MetaQL: Queries Across NoSQL, SQL, Sparql, and Spark

Each database has its strengths and weaknesses for different data access profiles, and we should endeavor to use the right tool for the right job.

However, adding another infrastructure component greatly increases not only the management effort, but also the development effort to integrate and maintain connections across multiple data repositories, let alone keeping the data synchronized.

In this talk, we’ll discuss MetaQL, a common query layer across database technologies including NoSQL, SQL, Sparql, and Spark.

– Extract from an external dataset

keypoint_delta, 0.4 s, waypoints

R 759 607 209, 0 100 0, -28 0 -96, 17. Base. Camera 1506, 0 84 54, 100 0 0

Using a common query layer lessens the burden on developers, allows using the right database for the right job, and opens up data to additional analysis that would be unavailable previously – providing new and unexpected value.

In this talk, we will discuss:

Database Data Model and Schema
Java/JVM Query Builder, driven by Schema
Query constructs for “Select”, “Graph”, “Path”, and “Aggregation” Queries
NoSQL & SQL Databases
Sparql RDF Databases, including Allegrograph
Apache Spark, including SparkSQL and the new DataFrame API
ETL, Transactions, and Data Synchronization
Seamless queries across databases

Marc Hadfield founded Vital AI to create software systems that understand and harness data. Mr. Hadfield’s career has focused on large-scale data analysis in Financial Services, Life Science, and Enterprise Publishing. He has been principally focused on the interplay of Semantic Data, Machine Learning, Graph Analytics, and Natural Language Processing as a foundation for data-driven applications. Mr. Hadfield, as CTO of Alitora Systems, has worked with the Gladstone Institute and the Gates Foundation to apply these techniques to drug discovery; as CTO of Inform Technologies to apply them to content recommendation for news and video publishers; and as consultant to Bloomberg to apply them to communication regulatory compliance. Using this experience, Mr. Hadfield designed the Vital AI software components and processes to do the heavy lifting of data-driven applications, freeing up developer and data science resources for deeper data analysis.